“Sensitive approach necessary while dealing with Child Rape Cases”: Delhi HC upholds conviction of 1-year-old's rapist

A division bench noted that nothing is more heinous than a crime against a child upheld the trial court's order finding the accused guilty of rape and sexual assault on his niece.
Noting that nothing is more heinous than a crime against a child, the Delhi High Court upheld a trial court's order sentencing a man to life imprisonment for raping his one-year-old niece.
A division bench of Justice Siddharth Mridul and Justice Anup Jairam Bhambhani observed that it is necessary that the courts have a sensitive approach when dealing with child rape cases and ordered,
“In view of the foregoing, in our considered view, the prosecution established the guilt of the appellant beyond a reasonable doubt. Consequently, neither the conviction nor the sentence awarded to the appellant, by the learned Trial Court warrants any modification. Resultantly, the judgment and order on conviction dated 11.10.2019 and the order on sentence dated 31.10.2019 are both hereby upheld.”
The court also observed that the impact of such a crime on a child's mind is likely to be lifelong. Article 39 of the Indian Constitution provides a special safeguard for children, stating that the State shall, in particular, direct its policy towards ensuring that the tender age of children is not abused and that children are given environmental opportunities and facilities to develop in a healthy manner and conditions of freedom and dignity; and that childhood and youth are protected against exploitation and moral degradation, the court said.
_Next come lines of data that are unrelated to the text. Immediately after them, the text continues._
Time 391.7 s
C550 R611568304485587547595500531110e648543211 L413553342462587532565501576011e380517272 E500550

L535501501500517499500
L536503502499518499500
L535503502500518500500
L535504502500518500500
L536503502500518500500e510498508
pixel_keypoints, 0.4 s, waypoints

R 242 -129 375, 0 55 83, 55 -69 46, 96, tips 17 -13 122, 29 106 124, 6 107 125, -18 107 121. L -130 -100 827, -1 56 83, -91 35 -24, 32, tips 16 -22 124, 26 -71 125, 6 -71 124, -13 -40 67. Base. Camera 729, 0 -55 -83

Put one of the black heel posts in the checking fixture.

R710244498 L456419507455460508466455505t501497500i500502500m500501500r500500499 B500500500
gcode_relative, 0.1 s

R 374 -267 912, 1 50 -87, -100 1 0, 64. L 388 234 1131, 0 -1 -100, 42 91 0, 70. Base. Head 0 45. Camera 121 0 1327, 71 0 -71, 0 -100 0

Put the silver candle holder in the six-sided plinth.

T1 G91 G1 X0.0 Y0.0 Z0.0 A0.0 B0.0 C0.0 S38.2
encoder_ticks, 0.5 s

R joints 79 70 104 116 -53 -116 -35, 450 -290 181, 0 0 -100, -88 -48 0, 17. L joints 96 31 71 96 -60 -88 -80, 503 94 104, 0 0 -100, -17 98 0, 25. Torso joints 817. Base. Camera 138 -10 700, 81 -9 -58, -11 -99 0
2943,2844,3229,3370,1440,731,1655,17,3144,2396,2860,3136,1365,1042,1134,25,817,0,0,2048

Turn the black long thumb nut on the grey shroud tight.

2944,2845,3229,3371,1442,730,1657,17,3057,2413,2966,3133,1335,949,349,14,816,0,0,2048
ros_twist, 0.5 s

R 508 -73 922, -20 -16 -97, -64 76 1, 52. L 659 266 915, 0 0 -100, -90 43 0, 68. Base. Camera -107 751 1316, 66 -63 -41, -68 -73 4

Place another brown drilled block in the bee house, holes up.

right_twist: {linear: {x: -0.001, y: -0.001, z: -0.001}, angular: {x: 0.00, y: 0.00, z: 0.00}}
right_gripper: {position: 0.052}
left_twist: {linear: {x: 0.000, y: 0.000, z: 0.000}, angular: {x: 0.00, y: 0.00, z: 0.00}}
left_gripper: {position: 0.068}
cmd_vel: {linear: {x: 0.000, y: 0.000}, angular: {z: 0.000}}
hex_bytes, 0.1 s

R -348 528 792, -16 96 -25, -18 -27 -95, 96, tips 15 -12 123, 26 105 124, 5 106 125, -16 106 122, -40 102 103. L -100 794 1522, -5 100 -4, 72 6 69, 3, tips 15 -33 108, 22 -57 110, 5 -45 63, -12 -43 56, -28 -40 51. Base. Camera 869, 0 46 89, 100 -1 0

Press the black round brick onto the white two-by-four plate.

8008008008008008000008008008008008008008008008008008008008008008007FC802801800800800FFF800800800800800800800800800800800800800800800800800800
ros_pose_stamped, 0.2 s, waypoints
The division bench further noted that there is no doubt that rape is a heinous crime, against the victim but also against society as a whole, and offences against minors, particularly sexual assault, are increasing at an alarming rate, necessitating the “adoption of legislative wisdom” by the courts.
The bench added that as the victim of rape is left devastated by the traumatic experience, as well as an unforgettable shame; being haunted by the memory of the horrific experience forcing her into a state of terrifying melancholia, the plight of a victim and the shock suffered can be felt instinctively.
“The torment on the victim has the potential to corrode any civilized society's poise and equanimity. A murderer indeed destroys a victim's physical frame, whereas a rapist degrades and defiles the soul of a helpless female,” the bench stated.
The court was hearing a plea filed by one Bagender Manjhi, who was convicted for the commission of offences punishable under Section 376(2)(f) (punishment for rape of woman below 12 years of age) IPC and Section 6 (Punishment for aggravated sexual assault) read with Section 5 (Aggravated penetrative sexual assault) and 3 (Penetrative sexual assault) of Prevention of Child Sexual Offences (POCSO) by the trial court in October 2019. Manjhi was sentenced to life imprisonment with a fine of Rs.20,000.
The counsel for Manjhi argued that apart from the prosecutrix’s parents, no other public witnesses had been examined by the prosecution to prove his guilt. It was also argued that the parents' testimonies were untrustworthy because the witnesses in question were the prosecutrix's parents, and that the said testimony was uncorroborated.
The counsel also claimed that there were discrepancies in the parents' testimony and argued that, because the parents were the only public witnesses other than the police officers and medical witnesses examined by the prosecution, it was critical to determine whether minor contradictions in witness statements could be used to dismiss prosecution evidence as a whole.
To this, the court stated, “If the court finds the evidence adduced, worthy of being relied on, then the testimony must be accepted and acted on, even though there may be other witnesses available who could potentially be examined but were not examined. Thus, PW-1 and PW-2 (the minor girl’s parents) cannot be characterized as “interested witnesses” simply because they are the parents of the prosecutrix; and nothing from the record or in the submissions of the appellant even remotely suggests that PW-1 and PW-2 had any motive in framing the appellant for the commission of such a heinous crime. ”
Rejecting Manjhi’s contention that he had been falsely implicated in the case by the parents as a “mere after-thought”, the court held their testimony as “credible” and “reassuring” because they witnessed the commission of the crime and were also present at the relevant time.
On the Medical Evidence aspect, the court held that the medical evidence on the record completely corroborated the oral testimony, that the prosecutrix and the appellant were both medically examined by All India Medical Sciences (AIIMS), New Delhi on December 1, 2012, and the same had been proved on record. “The contents of the abovementioned MLC have been perused by this court in their entirety and they admit of no sense of doubt or manipulation in any manner and of any kind. The MLC of the prosecutrix (supra), confirms that the hymen of the prosecutrix was torn; further, there was blood at the introitus, abrasion at the mucosal tear; furthermore as per the FSL report, the appellant‟s semen was found on the undergarments worn by the prosecutrix at the time of the commission of the offence,” the court observed.
Conclusively, the court dismissed the man’s appeal and upheld the trial court’s order holding him guilty of the offences of rape and penetrative sexual assault on the minor girl.